L'appréhension de la nature comme puissance créatrice incréée, souveraine et impersonnelle est sans doute la première qui se soit imposée aux hommes, lorsqu'ils avaient à se mesurer constamment aux « éléments naturels ». En tout cas, dès le VIe s. avant J.-C. ont fleuri, en Grèce, les traités Péri Phuséôs (« De la nature ») : Anaximandre, Anaxagore de Clazomènes, Parménide d'Élée, Héraclite d'Éphèse, puis Empédocle d'Agrigente et Épicure ont tour à tour appelé phusis le principe infini et inaltérable de toutes les choses finies et périssables.
C'est Aristote qui a élaboré la plus ample systématisation de l'idée de nature, dans une cosmologie qui devait régner sans partage jusqu'à l'avènement de la physique de Galilée, et surtout de celle de Newton. Le mot grec phusis, que nous traduisons par « nature » (du latin nasci, natus: « naître », « né ») et qui a donné en français « physique », a la même racine que « ftus » et vient du verbe phuein, qui signifie « croître », « pousser », « faire croître » : en prononçant phusis, disait Aristote, on sent comme une poussée vivace de croissance. La nature est en effet la cause immanente qui « a en elle-même le principe de son mouvement ». Et, précise Aristote, « le dieu et la Nature ne font rien en vain ».
La nature est constituée de quatre éléments simples : eau, air, terre, feu. Au centre se trouve la terre (grave absolu et sec) ; à la périphérie, le feu (sec et léger absolu) ; dans l'intervalle, l'air (léger relatif et humide) et l'eau (humide et grave relatif). L'homme est un mixte composé de ces quatre éléments, appelés à rejoindre leurs « lieux naturels » dans le cosmos : géosphère (terre), hydrosphère (eau), atmosphère (air), pyrosphère (feu). Einstein ne cachait pas son admiration devant cette antique cosmologie qualitative, dont il subsiste des traces vivaces dans notre langage et nos mentalités, comme l'a montré Gaston Bachelard.
Héritier de Démocrite et d'Épicure, le Latin Lucrèce dresse à son tour dans son poème De natura rerum l'image d'une déesse « libre, affranchie de maîtres superbes, gouvernant elle-même son empire sans contrainte et sans l'aide des dieux ». Cette idée de la nature, perpétuel théâtre de générations et de corruptions, où rien ne naît de rien mais où tout se transforme, a influencé tous les « systèmes de la Nature » panthéistes, matérialistes et athées.
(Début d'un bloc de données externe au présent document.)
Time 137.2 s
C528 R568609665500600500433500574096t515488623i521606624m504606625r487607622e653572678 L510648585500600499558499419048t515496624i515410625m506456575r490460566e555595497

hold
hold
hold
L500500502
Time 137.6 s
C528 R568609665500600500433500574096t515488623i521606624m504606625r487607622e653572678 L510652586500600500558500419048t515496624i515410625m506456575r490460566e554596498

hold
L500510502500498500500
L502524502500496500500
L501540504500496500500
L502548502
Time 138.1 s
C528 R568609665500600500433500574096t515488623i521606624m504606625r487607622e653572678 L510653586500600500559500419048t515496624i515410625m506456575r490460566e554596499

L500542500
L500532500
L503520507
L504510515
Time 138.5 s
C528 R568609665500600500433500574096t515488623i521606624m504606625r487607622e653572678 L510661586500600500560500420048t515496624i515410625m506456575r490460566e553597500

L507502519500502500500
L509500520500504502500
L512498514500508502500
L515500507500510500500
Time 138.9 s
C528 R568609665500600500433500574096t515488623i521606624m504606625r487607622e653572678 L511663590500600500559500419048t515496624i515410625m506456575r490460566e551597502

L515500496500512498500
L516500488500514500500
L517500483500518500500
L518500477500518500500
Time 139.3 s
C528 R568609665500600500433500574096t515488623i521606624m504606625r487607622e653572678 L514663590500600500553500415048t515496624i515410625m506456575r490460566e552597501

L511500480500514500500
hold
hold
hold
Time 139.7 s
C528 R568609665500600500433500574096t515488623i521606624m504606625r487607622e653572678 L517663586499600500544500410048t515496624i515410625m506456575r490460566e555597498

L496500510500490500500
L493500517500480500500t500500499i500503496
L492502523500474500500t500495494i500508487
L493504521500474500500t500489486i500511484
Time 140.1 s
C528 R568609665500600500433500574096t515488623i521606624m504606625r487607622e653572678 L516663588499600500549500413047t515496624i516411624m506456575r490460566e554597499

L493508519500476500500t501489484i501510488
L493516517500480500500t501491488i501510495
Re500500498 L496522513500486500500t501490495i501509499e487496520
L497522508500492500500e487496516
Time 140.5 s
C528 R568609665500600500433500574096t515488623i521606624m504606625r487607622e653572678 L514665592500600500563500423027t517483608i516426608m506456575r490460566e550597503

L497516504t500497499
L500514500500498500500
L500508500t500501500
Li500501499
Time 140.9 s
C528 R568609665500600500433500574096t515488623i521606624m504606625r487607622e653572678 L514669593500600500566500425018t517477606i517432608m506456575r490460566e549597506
En 1616, l'humaniste Giulio Cesare Vanini publiait ses Discours sur les secrets de la nature, reine et déesse des mortels : traduit devant un tribunal ecclésiastique, il soutint que « Dieu se manifeste à chaque instant, mieux que par de rares miracles souvent contestés, par ce grand miracle incontestable, incessant et toujours nouveau que nous appelons la nature ». Cette déclaration, jugée impie, le fit condamner au bûcher, et il fut brûlé à Toulouse le 9 février 1619, à l'âge de trente-quatre ans.